Hi, Never written anything here, so sorry if I get it wrong.
I am just so fed up with MS, i’m 36 and was diagnosed when I was 26 and yes at the start it didnt really effect too much, but now, I just want to cut some of my limbs off. My left side is so heavy and numb and I constantly trip on a perfectly level surface, wohoo go me?? I even done a rather impressive body board manoeuver in the front door not that long ago.
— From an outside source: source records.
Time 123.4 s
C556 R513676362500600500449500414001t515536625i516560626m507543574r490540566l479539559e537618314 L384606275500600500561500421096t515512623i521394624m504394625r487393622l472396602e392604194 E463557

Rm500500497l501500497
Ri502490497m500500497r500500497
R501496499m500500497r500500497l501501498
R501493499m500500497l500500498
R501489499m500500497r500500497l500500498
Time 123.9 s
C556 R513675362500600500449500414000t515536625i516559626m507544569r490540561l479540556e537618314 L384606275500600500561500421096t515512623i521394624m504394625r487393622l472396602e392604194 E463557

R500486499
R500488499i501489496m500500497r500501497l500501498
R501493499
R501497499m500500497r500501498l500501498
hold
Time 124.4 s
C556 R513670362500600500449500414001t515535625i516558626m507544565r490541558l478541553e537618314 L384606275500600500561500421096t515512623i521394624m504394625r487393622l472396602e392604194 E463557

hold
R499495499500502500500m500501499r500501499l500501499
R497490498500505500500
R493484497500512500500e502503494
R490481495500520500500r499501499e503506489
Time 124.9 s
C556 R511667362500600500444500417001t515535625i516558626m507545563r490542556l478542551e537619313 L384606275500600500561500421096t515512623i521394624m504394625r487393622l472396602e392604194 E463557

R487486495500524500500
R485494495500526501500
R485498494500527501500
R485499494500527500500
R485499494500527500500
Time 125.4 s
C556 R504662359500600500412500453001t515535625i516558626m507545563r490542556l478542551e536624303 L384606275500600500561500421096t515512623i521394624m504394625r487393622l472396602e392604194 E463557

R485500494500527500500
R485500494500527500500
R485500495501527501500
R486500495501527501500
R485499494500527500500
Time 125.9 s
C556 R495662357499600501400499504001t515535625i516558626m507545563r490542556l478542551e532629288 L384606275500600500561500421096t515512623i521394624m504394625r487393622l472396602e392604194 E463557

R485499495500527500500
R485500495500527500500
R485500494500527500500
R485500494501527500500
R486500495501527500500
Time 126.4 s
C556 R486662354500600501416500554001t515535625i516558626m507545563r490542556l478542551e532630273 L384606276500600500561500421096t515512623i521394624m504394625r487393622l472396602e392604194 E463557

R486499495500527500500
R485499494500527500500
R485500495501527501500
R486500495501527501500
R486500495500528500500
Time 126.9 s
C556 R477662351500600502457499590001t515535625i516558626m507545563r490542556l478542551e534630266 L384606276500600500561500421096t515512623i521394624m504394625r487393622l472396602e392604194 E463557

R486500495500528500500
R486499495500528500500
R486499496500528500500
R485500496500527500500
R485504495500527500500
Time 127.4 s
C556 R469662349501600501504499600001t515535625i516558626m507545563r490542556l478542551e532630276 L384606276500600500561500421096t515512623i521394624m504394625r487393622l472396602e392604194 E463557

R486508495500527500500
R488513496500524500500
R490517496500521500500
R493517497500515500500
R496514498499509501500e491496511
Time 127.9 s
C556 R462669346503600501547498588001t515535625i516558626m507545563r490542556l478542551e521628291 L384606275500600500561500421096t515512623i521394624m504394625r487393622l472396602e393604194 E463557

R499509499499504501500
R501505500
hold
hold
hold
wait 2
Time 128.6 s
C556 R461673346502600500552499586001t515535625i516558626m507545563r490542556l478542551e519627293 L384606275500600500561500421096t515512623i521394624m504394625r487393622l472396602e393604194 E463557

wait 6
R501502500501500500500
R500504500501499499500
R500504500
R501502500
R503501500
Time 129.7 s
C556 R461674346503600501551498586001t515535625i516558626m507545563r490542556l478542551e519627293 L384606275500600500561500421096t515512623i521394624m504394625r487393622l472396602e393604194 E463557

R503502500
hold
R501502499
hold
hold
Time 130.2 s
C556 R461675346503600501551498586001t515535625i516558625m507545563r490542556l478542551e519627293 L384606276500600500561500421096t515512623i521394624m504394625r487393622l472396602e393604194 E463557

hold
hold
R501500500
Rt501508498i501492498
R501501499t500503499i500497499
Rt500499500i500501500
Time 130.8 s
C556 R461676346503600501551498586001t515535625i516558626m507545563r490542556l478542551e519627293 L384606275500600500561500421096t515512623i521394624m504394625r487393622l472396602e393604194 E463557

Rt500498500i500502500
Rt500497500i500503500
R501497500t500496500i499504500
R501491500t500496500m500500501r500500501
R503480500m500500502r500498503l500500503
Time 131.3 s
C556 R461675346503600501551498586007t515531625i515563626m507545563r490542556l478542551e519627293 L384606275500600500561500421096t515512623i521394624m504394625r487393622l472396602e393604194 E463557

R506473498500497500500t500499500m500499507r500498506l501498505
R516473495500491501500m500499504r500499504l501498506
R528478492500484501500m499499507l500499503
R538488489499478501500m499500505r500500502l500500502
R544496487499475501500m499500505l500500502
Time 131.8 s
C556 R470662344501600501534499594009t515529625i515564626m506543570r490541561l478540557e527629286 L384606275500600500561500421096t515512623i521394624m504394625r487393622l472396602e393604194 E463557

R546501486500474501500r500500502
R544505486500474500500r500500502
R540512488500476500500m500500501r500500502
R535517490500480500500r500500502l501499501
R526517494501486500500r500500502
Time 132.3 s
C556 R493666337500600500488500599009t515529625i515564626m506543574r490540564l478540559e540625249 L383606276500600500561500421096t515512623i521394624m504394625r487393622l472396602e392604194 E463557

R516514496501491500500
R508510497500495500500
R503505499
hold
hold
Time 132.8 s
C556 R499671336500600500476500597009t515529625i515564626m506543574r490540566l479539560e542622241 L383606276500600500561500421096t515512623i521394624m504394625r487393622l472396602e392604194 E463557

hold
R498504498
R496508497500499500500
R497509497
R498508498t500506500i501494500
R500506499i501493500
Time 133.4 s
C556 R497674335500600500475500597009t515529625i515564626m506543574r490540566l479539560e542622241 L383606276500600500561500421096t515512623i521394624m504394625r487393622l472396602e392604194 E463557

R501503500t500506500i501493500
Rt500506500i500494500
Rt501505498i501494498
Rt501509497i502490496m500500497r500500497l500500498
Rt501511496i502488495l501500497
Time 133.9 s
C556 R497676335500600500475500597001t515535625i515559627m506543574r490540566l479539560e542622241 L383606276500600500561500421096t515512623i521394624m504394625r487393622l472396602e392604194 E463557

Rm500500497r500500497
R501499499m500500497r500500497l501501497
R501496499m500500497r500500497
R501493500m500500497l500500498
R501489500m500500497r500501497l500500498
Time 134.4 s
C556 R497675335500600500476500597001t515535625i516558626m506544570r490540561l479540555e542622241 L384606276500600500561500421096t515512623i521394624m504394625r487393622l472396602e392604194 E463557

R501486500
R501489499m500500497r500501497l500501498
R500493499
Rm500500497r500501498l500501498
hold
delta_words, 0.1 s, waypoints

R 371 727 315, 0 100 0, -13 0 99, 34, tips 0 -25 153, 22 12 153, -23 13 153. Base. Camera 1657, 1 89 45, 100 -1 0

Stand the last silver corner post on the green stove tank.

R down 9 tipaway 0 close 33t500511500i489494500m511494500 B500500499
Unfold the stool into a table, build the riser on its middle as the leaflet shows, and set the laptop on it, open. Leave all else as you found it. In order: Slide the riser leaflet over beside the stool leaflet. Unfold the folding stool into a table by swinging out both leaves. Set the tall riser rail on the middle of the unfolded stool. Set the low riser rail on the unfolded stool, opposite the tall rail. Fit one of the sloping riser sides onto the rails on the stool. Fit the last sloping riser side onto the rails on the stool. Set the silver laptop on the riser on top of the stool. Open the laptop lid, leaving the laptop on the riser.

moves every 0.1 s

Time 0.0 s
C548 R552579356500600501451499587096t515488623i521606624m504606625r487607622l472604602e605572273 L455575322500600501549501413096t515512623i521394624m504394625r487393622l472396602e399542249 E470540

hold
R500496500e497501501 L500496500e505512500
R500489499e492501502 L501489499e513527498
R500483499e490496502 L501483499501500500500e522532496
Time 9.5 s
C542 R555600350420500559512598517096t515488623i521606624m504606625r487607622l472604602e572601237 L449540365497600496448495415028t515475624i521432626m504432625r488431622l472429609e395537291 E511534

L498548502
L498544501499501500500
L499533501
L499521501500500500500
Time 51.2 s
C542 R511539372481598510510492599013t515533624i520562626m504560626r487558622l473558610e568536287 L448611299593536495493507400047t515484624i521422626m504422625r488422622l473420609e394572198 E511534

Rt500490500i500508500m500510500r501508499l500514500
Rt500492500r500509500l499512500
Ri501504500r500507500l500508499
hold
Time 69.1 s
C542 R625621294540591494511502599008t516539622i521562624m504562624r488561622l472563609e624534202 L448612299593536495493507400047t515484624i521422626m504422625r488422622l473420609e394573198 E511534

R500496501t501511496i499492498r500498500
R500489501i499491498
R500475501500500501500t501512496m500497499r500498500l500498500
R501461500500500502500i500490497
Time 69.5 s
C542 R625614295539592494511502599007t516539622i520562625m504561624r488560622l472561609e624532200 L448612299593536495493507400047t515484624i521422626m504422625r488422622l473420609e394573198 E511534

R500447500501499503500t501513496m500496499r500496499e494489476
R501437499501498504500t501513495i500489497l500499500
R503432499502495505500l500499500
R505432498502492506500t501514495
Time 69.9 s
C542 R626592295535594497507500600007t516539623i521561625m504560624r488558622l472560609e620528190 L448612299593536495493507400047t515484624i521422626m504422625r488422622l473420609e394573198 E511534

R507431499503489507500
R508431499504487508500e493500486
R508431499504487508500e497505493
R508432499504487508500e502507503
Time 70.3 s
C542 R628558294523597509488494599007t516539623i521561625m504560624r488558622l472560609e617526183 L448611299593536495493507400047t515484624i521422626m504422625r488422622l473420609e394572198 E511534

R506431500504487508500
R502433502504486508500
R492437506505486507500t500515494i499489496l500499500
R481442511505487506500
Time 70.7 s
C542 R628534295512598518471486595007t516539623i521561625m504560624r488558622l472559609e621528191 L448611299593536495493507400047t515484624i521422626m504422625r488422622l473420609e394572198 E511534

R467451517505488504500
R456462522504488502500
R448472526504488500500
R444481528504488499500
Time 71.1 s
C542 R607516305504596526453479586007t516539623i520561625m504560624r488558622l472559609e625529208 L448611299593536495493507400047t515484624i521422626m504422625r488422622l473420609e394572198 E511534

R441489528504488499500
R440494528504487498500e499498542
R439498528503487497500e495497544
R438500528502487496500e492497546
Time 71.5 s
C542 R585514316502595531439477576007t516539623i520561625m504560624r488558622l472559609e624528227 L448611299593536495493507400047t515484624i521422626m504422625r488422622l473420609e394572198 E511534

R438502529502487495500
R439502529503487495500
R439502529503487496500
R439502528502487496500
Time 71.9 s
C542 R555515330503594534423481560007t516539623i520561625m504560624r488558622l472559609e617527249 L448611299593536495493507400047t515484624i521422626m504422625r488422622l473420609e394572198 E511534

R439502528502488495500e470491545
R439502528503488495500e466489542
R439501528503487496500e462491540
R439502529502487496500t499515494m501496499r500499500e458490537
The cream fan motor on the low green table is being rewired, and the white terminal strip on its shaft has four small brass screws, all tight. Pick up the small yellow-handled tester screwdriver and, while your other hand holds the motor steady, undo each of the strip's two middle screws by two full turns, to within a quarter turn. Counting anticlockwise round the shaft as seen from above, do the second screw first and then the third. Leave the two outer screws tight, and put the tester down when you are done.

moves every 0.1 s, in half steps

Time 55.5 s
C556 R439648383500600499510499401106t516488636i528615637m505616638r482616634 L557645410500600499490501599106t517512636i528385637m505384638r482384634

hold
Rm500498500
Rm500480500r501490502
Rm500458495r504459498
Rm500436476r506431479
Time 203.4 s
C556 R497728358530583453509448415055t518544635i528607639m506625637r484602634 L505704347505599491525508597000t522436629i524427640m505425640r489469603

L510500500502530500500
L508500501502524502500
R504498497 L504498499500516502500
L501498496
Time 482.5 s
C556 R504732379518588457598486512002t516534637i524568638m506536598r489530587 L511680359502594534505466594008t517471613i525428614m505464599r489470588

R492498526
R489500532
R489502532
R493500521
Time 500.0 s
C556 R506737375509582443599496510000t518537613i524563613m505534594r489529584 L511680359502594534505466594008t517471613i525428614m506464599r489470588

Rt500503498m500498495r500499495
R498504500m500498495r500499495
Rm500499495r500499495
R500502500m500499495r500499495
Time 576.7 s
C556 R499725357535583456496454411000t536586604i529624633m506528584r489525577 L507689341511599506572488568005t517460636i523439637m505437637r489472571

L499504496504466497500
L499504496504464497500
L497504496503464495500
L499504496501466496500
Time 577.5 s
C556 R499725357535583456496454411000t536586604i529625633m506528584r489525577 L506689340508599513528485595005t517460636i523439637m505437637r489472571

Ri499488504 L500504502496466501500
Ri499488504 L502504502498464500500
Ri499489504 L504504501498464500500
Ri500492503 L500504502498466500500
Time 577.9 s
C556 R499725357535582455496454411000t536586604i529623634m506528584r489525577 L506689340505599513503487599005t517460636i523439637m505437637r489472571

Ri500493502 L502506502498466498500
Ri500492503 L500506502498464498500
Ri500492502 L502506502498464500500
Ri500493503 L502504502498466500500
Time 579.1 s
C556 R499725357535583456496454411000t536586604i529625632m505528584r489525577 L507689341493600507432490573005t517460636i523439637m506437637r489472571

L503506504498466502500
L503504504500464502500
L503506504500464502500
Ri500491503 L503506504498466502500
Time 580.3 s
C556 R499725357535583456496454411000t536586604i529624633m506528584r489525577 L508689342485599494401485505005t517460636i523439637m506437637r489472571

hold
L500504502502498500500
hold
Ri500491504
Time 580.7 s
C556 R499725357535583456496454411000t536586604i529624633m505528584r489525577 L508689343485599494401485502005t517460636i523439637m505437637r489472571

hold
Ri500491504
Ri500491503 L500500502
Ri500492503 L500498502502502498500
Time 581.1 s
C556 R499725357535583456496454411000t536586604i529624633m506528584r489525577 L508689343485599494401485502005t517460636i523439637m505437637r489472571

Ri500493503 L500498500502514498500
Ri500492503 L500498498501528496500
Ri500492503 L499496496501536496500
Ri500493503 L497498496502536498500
To be honest, so days think I just need someone to have a good ole moan to, but what do you say. I’m not being rude or offensive and I love my Mum, but OH she does my head in. She ask, how you feeling today, i’ve learned to just answer with i’m fine, because if I say ‘my left arms is sore heavy etc’ all I get is ‘oh I know how you feel, my arms feel like that oll the time’ HOW?? my Mum doesn’t have MS, Its almost like she just asks sometimes so she can give me a running list of her sore bits AND what makes it worse, my sister is getting in the the act too ‘oh my legs are tired all the time’ - So just so I don’t have to listen, I always say now ‘I’m fine’ which is never followed by how are you, which may seem a bit rude.
I suppose I just want to be able to explain how I feel without the ‘oh I know how you feel’ line, its just so sole destroying sometimes.
Sorry about my wee rant, but I just feel awful, drained, heavy and the people around me seem to think they know how I feel better than I do and its so so frustrating.